À compter du 18 septembre, l’art de Madagascar, très méconnu, s’invite en grande pompe au Musée du Quai Branly – Jacques Chirac. La dernière grande exposition à ce propos a eu lieu en 1946, et le point de vue était, de fait, très différent. Le sujet, qui reste donc assez inédit, s’expose cette fois en 350 pièces réparties sur trois thématiques dans l’espace d’exposition : « Madagascar dans l’espace et dans le temps », « Le monde des vivants », et « Le rapport entre les mondes invisibles et parallèles, et le monde des morts ». Comme à son habitude, le Quai Branly propose une exposition didactique, qui fait des parallèles judicieux entre œuvres anciennes et contemporaines, nous donnant ainsi les codes pour comprendre et apprécier cet art.
Il est par ailleurs intéressant de noter qu’une loi interdit depuis 1982 l’exportation depuis Madagascar de pièces locales. Cette loi a été promulguée en raison des pillages très dévastateurs des tombes dans les années 80 et 90, mais le musée du Quai Branly n’a pas exposé de pièces issues de ces vols.
Le Royaume de Madagascar, fruit d’un métissage culturel…
Les premiers habitants de l’île sont peu connus. Celle-ci connaît des migrations successives depuis le Vème siècle de notre ère et se retrouve donc très tôt le carrefour de diverses influences : arabes, africaines, indiennes et d’Austronésie (Asie du sud-est). Des populations islamisées arrivent dès le Xème siècle, comme en témoignent les manuscrits magiques arabico-malgaches exposés.
Les migrations se poursuivent ainsi jusqu’au XVIIIème siècle, tandis que divers royaumes se développent et se dotent de guerriers qui les défendent, d’abord avec des boucliers, sagaies ou tridents, ensuite avec des fusils européens. Durant cette période, la figure du roi se sacralise. Au XIXème siècle, le royaume de Merina prend le contrôle de toute l’île jusqu’à la création d’un royaume de Madagascar, ceci avec l’appui des Anglais.

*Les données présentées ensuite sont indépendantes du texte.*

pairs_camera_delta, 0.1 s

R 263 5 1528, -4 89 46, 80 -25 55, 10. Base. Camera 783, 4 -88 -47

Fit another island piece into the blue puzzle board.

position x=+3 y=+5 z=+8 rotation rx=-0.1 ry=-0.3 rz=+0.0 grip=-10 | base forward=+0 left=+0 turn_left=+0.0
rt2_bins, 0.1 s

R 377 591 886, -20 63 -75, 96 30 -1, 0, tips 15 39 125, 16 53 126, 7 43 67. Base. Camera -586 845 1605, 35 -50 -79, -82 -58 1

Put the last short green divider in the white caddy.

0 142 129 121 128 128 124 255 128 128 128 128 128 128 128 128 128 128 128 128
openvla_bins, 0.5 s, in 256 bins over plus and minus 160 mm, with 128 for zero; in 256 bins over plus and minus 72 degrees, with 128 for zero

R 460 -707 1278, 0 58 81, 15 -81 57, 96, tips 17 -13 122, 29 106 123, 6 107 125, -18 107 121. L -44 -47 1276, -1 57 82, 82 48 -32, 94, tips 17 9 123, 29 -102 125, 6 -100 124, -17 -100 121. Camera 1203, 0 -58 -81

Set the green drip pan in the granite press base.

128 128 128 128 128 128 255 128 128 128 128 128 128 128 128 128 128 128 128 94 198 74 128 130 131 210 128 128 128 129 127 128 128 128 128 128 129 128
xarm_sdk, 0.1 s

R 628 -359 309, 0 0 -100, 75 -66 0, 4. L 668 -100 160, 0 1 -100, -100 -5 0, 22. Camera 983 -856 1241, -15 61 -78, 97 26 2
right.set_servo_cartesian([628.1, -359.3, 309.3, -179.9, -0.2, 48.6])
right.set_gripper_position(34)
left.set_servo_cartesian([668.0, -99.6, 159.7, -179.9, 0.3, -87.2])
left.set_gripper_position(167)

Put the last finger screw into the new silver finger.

Les guerriers réussissent donc à défendre l’île de toute ingérence extérieure jusqu’au XIXème siècle, mais 1897 marque la chute du royaume malgache avec son annexion par le général Gallieni. Lorsque les Français prennent le pouvoir, ils interdisent le port de la sagaie, entraînant la création de cannes d’apparat sculptées qui révèlent à leur tour le statut des guerriers.
…qui se ressent dans l’histoire de l’art
Dès la fin du XIXème siècle, de nombreuses œuvres témoignant de ces influences multiples sont mises au jour. Les fouilles révèlent en effet des céramiques importées de Chine et d’Europe, des perles d’Inde, des manuscrits magiques rédigés en arabico-malgache, ou des objets de verre venus d’Égypte. Forte de ces échanges culturels, la société prospère. De fait, l’île a également développé de nouvelles pratiques au contact de ces civilisations extérieures, telles que la riziculture ou l’élevage de bovins.
Lorsque les Français prennent le pouvoir au XIXème siècle, cela transparaît dans les domaines artistiques, notamment avec la création d’une École des Beaux-Arts et le développement de la photographie dès 1880. À l’inverse, les peintures malgaches s’immiscent dans la culture européenne par leur présentation dans les expositions universelles ou coloniales. Cependant qu’une production académique voit le jour, des productions originales se développent également, avec, au contraire, l’idée que l’art de la grande île ne doit pas se perdre, que Madagascar doit garder sa culture originale.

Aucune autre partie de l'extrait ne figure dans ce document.